Dynamically assign aggregation partitionings

Is there a way to dynamically set the number of partitioning we set for aggregation?

for example, if i have 10 aggs i preform, each one has different distinct count. can i dynamically set the partitioning to return X amount of distinct value?

The solution I thought of is preforming 2 requests for each agg, first a cardinality request to determine how many distinct values are, then divide that value with X and make a second request where i have cardinality result/X partitioning.
Im looking for a way to avoid the cardinality request.

Im aware that my solution is not perfect as more docs can be added after i made the request, and i accept that flaw

Thanks!

Bump

This is a phase you'd have to do in your client.
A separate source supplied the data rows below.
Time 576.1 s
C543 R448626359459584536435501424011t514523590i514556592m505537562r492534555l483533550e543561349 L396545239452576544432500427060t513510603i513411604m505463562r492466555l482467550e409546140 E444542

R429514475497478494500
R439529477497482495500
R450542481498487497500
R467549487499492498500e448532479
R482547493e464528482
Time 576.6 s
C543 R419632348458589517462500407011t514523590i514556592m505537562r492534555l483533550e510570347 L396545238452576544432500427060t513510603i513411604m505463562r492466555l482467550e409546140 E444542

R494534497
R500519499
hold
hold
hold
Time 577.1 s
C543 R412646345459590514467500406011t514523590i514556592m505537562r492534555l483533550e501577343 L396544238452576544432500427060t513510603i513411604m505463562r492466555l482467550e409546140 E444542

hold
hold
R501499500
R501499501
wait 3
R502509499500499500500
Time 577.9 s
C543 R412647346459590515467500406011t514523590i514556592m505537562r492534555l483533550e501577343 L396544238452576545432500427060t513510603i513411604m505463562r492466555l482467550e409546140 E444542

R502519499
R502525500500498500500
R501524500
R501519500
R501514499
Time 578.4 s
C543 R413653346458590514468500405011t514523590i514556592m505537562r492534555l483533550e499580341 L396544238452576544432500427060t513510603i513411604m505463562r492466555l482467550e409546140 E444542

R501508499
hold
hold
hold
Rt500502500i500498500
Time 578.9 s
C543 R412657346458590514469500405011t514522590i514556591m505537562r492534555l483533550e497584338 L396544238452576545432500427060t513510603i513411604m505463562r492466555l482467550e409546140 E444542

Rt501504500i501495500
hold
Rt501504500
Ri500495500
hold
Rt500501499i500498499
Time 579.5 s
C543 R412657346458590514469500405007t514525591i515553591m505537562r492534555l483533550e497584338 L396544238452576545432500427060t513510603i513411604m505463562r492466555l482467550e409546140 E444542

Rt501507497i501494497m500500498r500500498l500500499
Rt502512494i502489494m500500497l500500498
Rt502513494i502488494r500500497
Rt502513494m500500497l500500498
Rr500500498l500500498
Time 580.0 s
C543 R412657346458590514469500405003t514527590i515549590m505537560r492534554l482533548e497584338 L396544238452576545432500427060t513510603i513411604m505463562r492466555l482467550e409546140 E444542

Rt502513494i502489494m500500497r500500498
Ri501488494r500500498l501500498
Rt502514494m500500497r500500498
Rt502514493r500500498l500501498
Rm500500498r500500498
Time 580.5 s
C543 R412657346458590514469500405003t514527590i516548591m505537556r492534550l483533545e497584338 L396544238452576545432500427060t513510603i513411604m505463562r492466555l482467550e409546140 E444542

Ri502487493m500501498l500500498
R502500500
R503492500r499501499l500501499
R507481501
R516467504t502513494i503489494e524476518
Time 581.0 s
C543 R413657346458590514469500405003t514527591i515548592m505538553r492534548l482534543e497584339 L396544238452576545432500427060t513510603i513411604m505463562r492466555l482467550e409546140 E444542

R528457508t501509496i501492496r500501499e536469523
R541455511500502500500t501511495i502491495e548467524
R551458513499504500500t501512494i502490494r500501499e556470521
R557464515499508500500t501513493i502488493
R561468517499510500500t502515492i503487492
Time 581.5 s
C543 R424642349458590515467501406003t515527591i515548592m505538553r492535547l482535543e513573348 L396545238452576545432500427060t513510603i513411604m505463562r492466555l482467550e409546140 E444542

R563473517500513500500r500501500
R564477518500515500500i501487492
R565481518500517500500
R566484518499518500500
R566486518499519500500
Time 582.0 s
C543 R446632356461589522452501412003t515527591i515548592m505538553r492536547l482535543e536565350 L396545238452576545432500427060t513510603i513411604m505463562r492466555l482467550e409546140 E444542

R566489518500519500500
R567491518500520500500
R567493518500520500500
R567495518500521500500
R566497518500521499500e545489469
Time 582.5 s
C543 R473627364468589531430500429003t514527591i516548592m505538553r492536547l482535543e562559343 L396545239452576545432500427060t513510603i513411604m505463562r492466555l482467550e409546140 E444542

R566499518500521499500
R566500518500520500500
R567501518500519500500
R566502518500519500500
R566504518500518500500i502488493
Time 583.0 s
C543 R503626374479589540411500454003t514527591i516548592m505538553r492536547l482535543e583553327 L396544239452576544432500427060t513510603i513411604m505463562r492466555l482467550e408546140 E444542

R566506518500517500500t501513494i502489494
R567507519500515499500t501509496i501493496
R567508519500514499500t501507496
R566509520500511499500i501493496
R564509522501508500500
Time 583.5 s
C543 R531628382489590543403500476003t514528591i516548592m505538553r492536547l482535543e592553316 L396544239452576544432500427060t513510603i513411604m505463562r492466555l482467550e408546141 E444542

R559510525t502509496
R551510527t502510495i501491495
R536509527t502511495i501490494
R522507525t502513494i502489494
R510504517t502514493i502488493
It may be worth looking at the composite aggregation though

Thats exactly what i was looking for!
Ill test it right away.

One last thing.

My question origin was from performance issue, i had a query with 10 ish aggregations, which at first i wanted to get all the results, so as first solution i just put a size: 10K on it ( on each aggregation).
when the index got bigger it took some time to get the request back.

So i figured a way to paginate the aggregation with the partitioning.

From what i read from your composite link, i need to send the last document returned from the current request in my "next page" query, that means elastic will do the same query but give me the next results after the document i sent.( at least to my understanding)

What im trying to ask, Performance wise, will making the cardinality request on my server side, then partition the next query correctly to get the amount i want for a page be quicker than the composite method?

I doubt it but benchmarking will help confirm. In each case the query is streaming through the same set of matching docs and eliminating certain numbers of them by either

  1. retrieving a doc value, hashing it and then modulo N to see if it is part of the current partition or
  2. retrieving a doc value and comparing it to a high-watermark passed by the client to see if it should be added to the priority queue for the next set of results.

I was trying to test the composite method.

But i couldnt find documentation that i can do a composite aggregation on a nested document, is it possible?

thats the query with partitioning i want to convert to the composite one

#partionining
GET new_mappings/shahar_relax/_search
{
  "query": {
    "bool": {
      "must": [
        {
          "match_all": {}
        }
      ]
    }
  },
  "aggs": {
    "identifiers": {
      "nested": {
        "path": "identifiers"
      },
      "aggs": {
        "identifierType": {
          "terms": {
            "field": "identifiers.identifierType",
            "size": 10000,
            "include": {
              "partition": 0,
              "num_partitions": 10
            }
          },
          "aggs": {
            "identifierValue": {
              "terms": {
                "field": "identifiers.identifierValue",
                "size": 10000,
                "include": {
                  "partition": 0,
                  "num_partitions": 10
                }
              }
            },
            "identifierValueDistinctCount": {
              "cardinality": {
                "field": "identifiers.identifierValue",
                "precision_threshold": 40000
              }
            }
          }
        }
      }
    }
  }
}

This topic was automatically closed 28 days after the last reply. New replies are no longer allowed.